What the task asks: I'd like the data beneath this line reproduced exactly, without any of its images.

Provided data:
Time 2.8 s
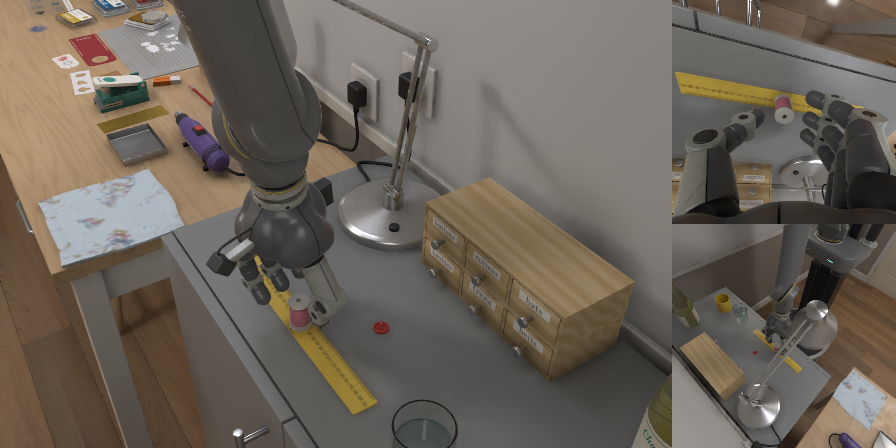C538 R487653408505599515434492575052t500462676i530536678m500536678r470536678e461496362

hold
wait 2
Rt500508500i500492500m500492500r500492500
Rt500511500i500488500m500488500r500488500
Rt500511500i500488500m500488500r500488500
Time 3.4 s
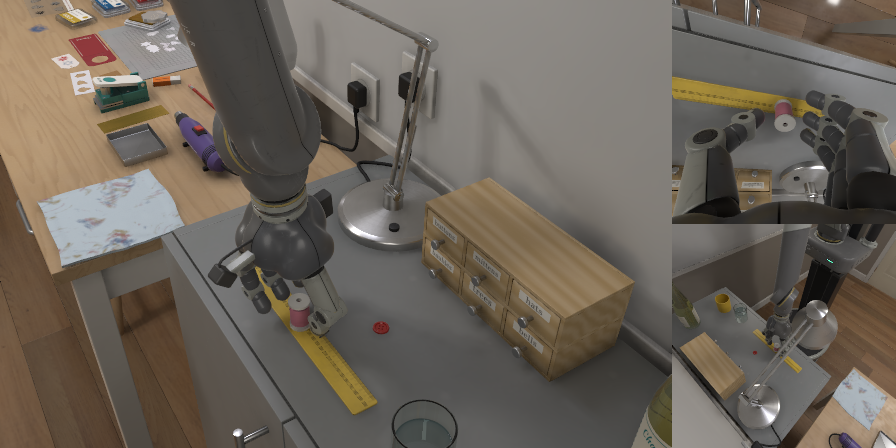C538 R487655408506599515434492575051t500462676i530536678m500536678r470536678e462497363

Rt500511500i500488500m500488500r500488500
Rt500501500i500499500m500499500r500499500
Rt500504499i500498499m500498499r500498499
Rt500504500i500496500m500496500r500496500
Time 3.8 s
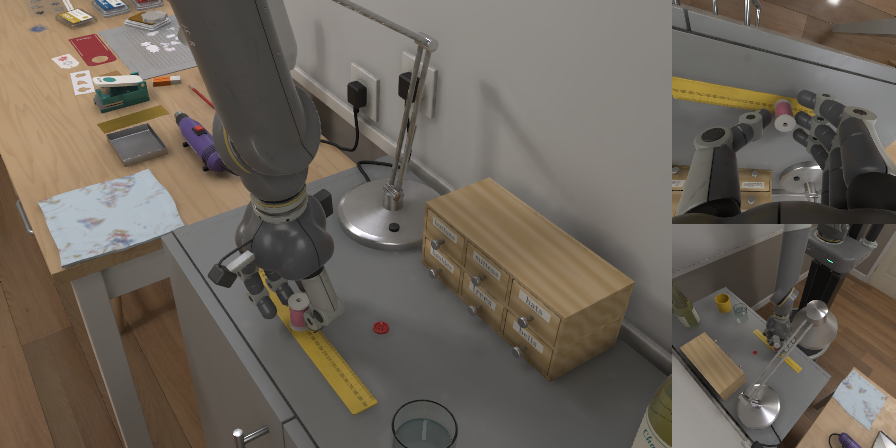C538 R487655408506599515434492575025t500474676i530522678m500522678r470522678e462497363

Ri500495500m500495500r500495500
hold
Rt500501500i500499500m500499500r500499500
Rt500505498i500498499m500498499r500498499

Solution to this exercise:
Time 2.8 s
C538 R487653408505599515434492575052t500462676i530536678m500536678r470536678e461496362

hold
wait 2
Rt500508500i500492500m500492500r500492500
Rt500511500i500488500m500488500r500488500
Rt500511500i500488500m500488500r500488500
Time 3.4 s
C538 R487655408506599515434492575051t500462676i530536678m500536678r470536678e462497363

Rt500511500i500488500m500488500r500488500
Rt500501500i500499500m500499500r500499500
Rt500504499i500498499m500498499r500498499
Rt500504500i500496500m500496500r500496500
Time 3.8 s
C538 R487655408506599515434492575025t500474676i530522678m500522678r470522678e462497363

Ri500495500m500495500r500495500
hold
Rt500501500i500499500m500499500r500499500
Rt500505498i500498499m500498499r500498499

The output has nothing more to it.